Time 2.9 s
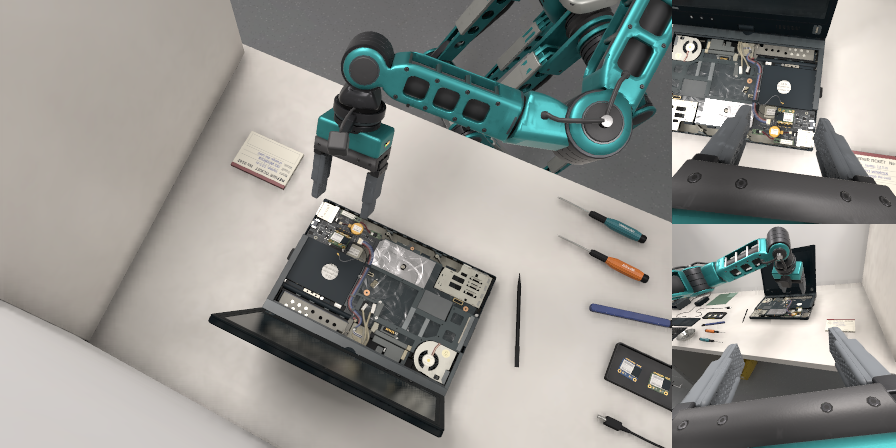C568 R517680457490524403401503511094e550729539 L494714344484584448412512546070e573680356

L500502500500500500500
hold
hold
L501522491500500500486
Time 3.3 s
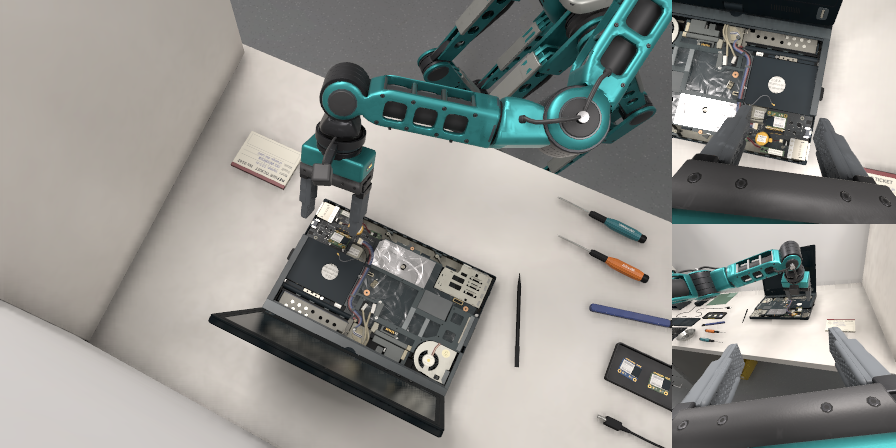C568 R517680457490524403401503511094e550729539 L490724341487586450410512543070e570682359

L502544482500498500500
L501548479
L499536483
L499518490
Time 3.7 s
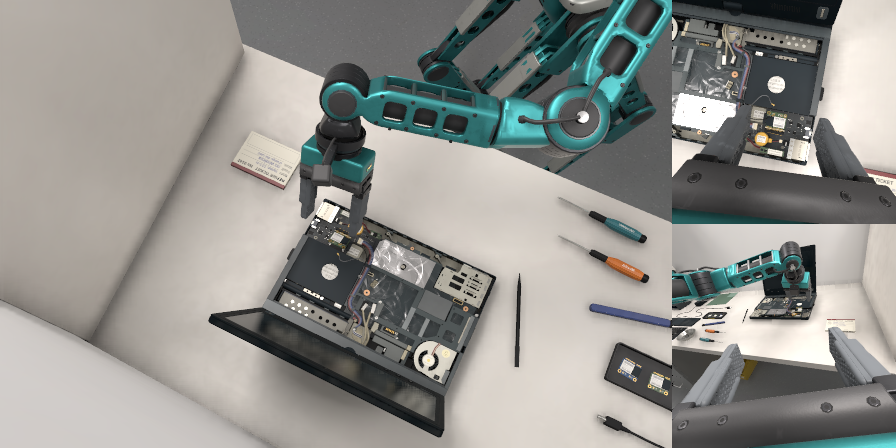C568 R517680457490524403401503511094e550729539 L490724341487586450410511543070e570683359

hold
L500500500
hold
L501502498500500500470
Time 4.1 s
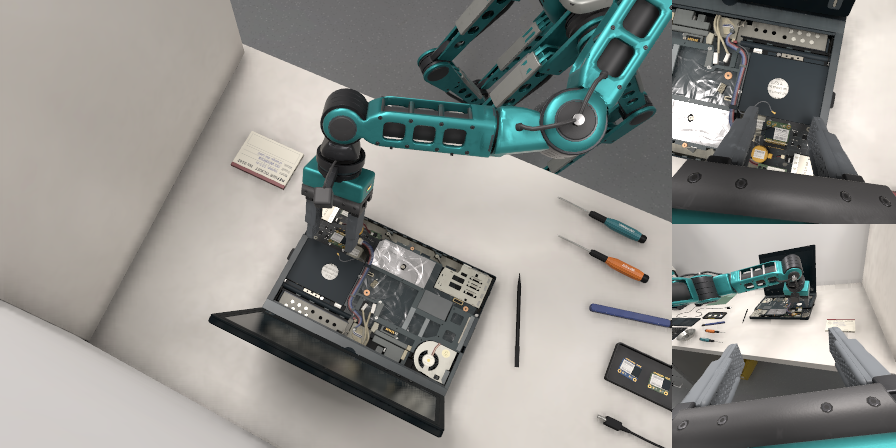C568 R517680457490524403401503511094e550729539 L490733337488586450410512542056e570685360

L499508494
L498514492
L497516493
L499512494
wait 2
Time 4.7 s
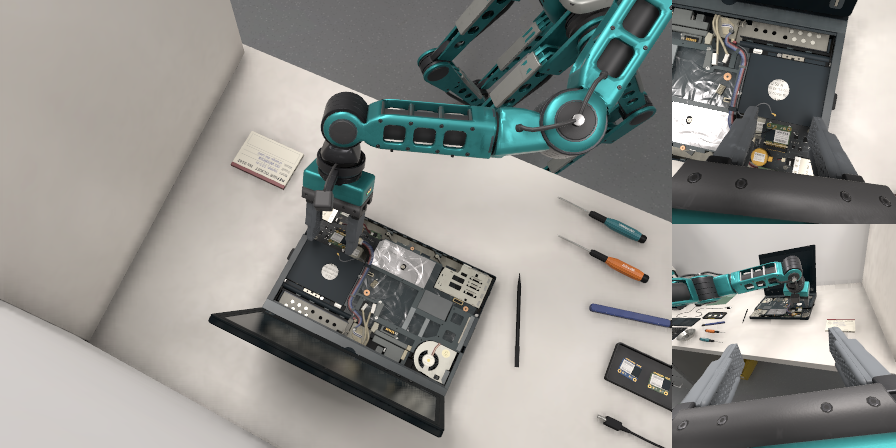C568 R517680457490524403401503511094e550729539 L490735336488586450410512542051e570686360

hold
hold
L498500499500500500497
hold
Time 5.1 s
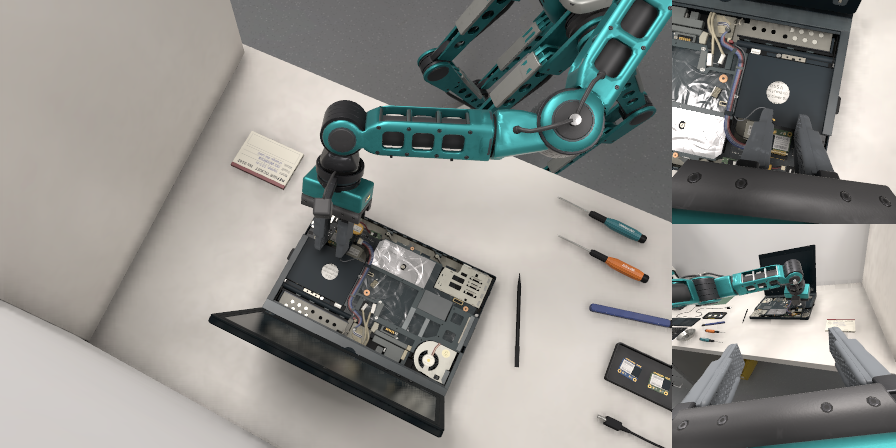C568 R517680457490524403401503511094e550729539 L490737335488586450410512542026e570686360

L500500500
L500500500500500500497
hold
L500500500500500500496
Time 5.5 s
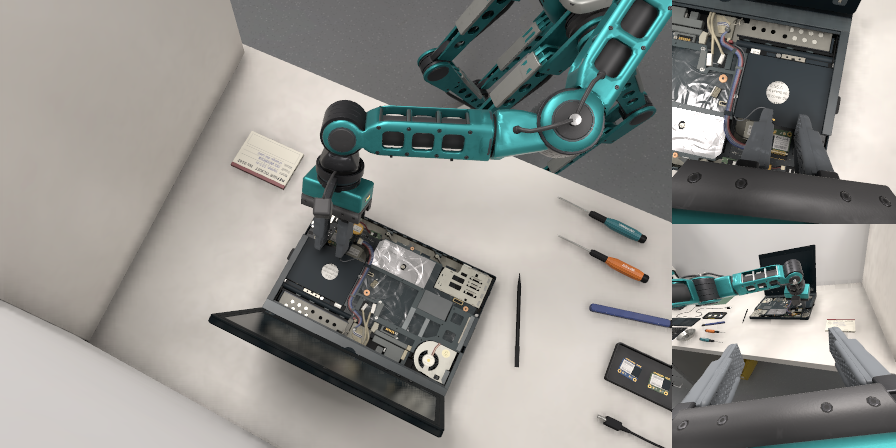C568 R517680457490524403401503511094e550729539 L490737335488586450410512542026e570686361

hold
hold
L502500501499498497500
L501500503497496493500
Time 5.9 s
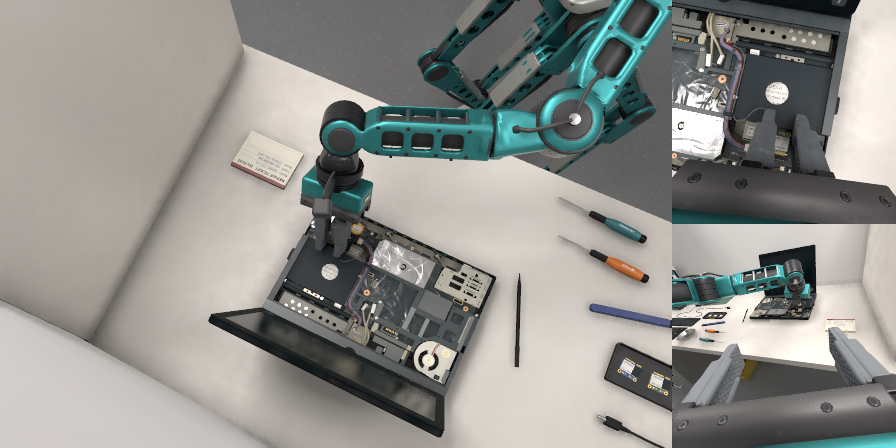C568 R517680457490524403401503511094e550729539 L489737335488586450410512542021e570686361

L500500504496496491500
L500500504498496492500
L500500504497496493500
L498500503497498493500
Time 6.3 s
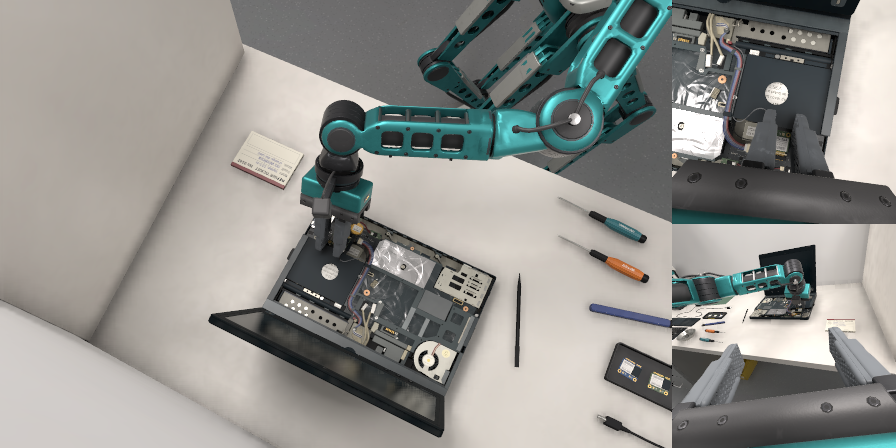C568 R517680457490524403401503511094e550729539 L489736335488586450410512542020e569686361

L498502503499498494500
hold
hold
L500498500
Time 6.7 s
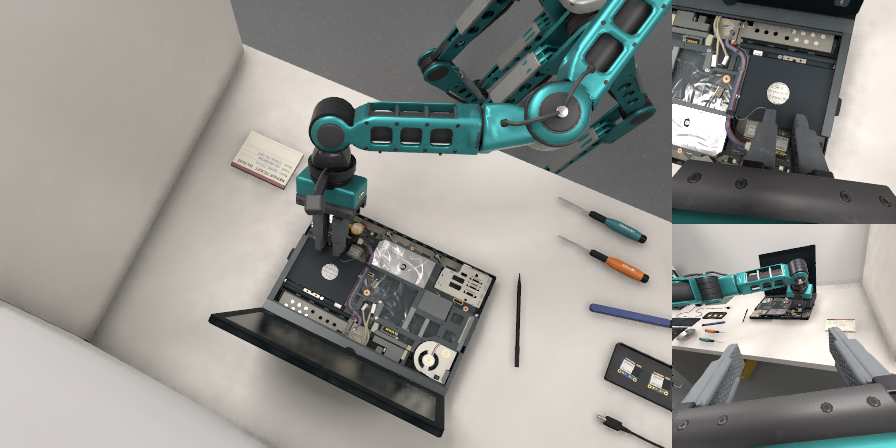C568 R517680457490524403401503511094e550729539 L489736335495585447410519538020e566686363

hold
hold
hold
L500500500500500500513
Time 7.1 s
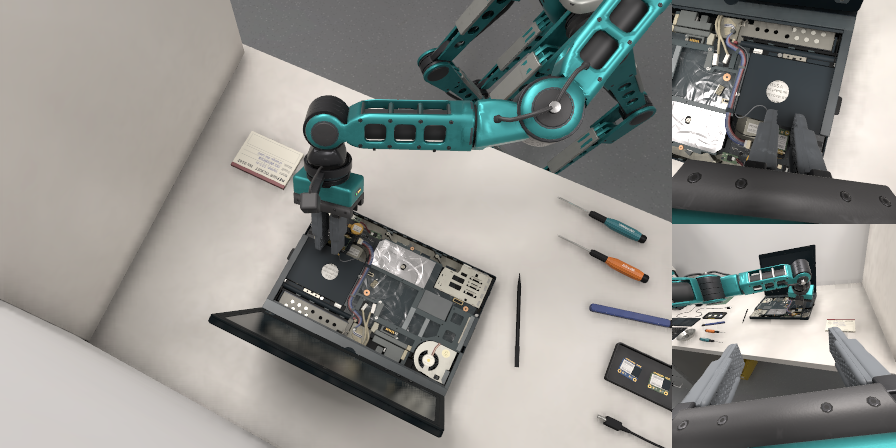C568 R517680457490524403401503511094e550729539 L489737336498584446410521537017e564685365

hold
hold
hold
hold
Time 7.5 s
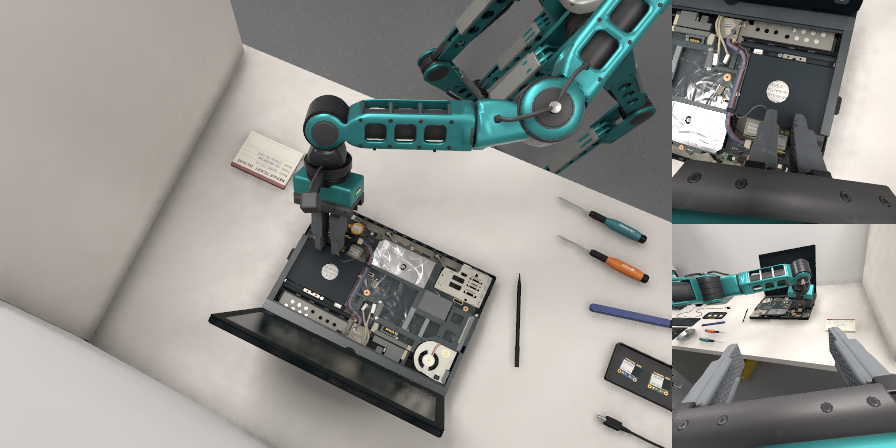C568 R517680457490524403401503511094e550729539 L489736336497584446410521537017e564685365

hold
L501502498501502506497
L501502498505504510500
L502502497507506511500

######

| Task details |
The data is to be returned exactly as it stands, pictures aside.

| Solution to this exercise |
Time 2.9 s
C568 R517680457490524403401503511094e550729539 L494714344484584448412512546070e573680356

L500502500500500500500
hold
hold
L501522491500500500486
Time 3.3 s
C568 R517680457490524403401503511094e550729539 L490724341487586450410512543070e570682359

L502544482500498500500
L501548479
L499536483
L499518490
Time 3.7 s
C568 R517680457490524403401503511094e550729539 L490724341487586450410511543070e570683359

hold
L500500500
hold
L501502498500500500470
Time 4.1 s
C568 R517680457490524403401503511094e550729539 L490733337488586450410512542056e570685360

L499508494
L498514492
L497516493
L499512494
wait 2
Time 4.7 s
C568 R517680457490524403401503511094e550729539 L490735336488586450410512542051e570686360

hold
hold
L498500499500500500497
hold
Time 5.1 s
C568 R517680457490524403401503511094e550729539 L490737335488586450410512542026e570686360

L500500500
L500500500500500500497
hold
L500500500500500500496
Time 5.5 s
C568 R517680457490524403401503511094e550729539 L490737335488586450410512542026e570686361

hold
hold
L502500501499498497500
L501500503497496493500
Time 5.9 s
C568 R517680457490524403401503511094e550729539 L489737335488586450410512542021e570686361

L500500504496496491500
L500500504498496492500
L500500504497496493500
L498500503497498493500
Time 6.3 s
C568 R517680457490524403401503511094e550729539 L489736335488586450410512542020e569686361

L498502503499498494500
hold
hold
L500498500
Time 6.7 s
C568 R517680457490524403401503511094e550729539 L489736335495585447410519538020e566686363

hold
hold
hold
L500500500500500500513
Time 7.1 s
C568 R517680457490524403401503511094e550729539 L489737336498584446410521537017e564685365

hold
hold
hold
hold
Time 7.5 s
C568 R517680457490524403401503511094e550729539 L489736336497584446410521537017e564685365

hold
L501502498501502506497
L501502498505504510500
L502502497507506511500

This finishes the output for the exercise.